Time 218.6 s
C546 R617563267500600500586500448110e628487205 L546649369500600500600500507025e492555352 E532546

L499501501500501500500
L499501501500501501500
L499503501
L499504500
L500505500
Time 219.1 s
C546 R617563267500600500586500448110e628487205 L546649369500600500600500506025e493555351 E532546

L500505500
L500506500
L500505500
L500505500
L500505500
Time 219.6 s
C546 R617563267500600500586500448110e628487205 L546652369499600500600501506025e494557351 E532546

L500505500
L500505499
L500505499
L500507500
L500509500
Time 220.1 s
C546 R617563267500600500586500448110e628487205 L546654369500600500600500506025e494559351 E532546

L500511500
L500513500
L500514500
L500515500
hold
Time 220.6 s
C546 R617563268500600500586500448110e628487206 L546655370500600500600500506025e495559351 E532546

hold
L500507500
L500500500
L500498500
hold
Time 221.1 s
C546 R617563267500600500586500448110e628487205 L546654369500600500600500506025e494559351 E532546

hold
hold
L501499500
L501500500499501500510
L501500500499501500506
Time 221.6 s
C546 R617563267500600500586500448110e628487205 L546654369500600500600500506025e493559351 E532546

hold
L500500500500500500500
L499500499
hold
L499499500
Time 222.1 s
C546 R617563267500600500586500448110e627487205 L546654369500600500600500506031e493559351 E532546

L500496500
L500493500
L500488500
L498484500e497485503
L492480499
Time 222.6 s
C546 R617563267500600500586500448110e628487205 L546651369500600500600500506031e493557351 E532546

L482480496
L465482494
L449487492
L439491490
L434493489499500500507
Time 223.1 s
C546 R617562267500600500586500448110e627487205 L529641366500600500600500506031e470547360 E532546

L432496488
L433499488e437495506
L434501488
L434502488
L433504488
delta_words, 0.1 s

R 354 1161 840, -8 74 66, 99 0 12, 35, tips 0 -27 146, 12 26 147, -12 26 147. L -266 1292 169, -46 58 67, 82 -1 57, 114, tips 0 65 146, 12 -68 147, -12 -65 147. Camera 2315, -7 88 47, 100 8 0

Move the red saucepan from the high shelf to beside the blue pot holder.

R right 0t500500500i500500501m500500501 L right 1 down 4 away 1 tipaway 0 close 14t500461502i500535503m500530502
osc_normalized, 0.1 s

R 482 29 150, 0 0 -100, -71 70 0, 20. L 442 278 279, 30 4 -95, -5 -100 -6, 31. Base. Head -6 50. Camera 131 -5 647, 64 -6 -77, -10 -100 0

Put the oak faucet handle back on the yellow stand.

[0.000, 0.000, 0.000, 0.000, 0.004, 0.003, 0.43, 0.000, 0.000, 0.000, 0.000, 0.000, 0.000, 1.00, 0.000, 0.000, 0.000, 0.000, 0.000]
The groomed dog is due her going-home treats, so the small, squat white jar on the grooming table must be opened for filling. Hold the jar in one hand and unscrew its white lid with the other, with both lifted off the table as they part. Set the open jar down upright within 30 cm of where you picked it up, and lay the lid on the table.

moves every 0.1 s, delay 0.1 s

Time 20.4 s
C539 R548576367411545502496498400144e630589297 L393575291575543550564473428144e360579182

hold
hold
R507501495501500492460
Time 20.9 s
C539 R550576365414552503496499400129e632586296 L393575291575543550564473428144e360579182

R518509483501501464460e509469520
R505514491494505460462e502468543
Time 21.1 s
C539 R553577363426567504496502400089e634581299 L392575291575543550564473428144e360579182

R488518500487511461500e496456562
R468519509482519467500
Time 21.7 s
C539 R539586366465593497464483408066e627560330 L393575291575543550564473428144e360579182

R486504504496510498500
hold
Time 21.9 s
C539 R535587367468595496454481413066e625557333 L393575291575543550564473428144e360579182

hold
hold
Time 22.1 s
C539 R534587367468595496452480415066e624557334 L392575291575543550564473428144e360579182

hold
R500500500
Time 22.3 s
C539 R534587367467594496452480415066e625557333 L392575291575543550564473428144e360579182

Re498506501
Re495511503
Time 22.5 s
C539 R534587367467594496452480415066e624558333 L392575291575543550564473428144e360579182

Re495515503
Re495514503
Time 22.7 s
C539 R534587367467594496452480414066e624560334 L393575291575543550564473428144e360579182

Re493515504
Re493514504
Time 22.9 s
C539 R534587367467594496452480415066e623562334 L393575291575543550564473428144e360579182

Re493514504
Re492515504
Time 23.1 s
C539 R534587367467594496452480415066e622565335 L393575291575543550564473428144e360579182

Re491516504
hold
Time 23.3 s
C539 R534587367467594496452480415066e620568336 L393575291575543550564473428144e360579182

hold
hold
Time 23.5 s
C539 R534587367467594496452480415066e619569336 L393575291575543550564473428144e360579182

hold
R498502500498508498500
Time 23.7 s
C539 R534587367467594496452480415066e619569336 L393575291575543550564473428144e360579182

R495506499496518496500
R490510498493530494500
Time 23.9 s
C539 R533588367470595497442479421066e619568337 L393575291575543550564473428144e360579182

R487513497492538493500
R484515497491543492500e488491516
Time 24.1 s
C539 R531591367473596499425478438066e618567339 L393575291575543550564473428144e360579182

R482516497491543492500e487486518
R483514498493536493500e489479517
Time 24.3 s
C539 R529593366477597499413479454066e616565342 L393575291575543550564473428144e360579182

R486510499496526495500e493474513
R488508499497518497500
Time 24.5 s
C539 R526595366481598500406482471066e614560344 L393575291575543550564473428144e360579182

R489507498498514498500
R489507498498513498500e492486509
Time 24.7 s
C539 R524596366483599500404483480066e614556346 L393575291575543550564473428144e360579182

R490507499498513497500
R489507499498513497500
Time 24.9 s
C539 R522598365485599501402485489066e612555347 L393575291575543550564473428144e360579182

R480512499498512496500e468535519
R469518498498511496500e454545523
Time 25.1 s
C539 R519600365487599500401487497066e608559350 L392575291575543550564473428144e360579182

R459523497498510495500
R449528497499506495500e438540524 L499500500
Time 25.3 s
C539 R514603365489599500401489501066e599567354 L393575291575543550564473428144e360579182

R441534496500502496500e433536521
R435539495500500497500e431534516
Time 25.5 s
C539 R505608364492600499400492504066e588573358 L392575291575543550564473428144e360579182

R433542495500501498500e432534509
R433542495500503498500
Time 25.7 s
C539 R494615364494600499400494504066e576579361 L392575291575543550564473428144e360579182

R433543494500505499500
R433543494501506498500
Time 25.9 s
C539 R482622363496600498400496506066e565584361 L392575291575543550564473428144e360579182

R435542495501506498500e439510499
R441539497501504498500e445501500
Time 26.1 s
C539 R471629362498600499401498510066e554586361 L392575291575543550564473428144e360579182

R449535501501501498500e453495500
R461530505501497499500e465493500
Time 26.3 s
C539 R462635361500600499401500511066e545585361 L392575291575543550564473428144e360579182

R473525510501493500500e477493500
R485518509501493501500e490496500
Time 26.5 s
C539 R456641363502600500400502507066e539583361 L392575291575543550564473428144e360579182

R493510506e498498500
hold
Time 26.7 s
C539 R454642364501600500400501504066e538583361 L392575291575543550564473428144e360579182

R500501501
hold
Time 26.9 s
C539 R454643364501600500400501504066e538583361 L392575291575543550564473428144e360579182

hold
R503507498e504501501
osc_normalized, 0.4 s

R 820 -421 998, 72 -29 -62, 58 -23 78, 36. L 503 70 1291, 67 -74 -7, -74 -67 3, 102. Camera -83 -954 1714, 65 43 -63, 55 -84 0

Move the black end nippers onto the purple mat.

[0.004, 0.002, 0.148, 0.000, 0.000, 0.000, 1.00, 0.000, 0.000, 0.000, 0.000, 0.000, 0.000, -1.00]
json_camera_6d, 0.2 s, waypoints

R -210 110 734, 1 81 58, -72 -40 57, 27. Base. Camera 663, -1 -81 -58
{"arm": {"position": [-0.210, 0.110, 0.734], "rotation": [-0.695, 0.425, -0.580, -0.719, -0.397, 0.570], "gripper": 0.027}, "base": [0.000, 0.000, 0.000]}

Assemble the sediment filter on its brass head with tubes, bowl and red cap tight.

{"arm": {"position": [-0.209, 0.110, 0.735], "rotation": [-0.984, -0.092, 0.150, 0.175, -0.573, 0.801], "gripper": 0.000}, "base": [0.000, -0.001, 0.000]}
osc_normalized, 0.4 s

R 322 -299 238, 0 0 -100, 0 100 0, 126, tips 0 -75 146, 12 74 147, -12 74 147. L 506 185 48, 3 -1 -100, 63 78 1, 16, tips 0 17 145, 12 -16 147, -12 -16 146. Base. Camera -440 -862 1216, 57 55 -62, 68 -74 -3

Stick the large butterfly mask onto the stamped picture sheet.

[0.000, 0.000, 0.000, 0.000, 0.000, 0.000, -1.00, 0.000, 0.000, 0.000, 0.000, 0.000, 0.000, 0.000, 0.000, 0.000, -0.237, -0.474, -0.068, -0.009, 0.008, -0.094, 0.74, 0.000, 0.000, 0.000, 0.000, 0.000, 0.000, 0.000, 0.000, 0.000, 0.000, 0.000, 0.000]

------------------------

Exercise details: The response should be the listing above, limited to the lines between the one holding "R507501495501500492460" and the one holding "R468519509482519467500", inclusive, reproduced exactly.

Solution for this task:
R507501495501500492460
Time 20.9 s
C539 R550576365414552503496499400129e632586296 L393575291575543550564473428144e360579182

R518509483501501464460e509469520
R505514491494505460462e502468543
Time 21.1 s
C539 R553577363426567504496502400089e634581299 L392575291575543550564473428144e360579182

R488518500487511461500e496456562
R468519509482519467500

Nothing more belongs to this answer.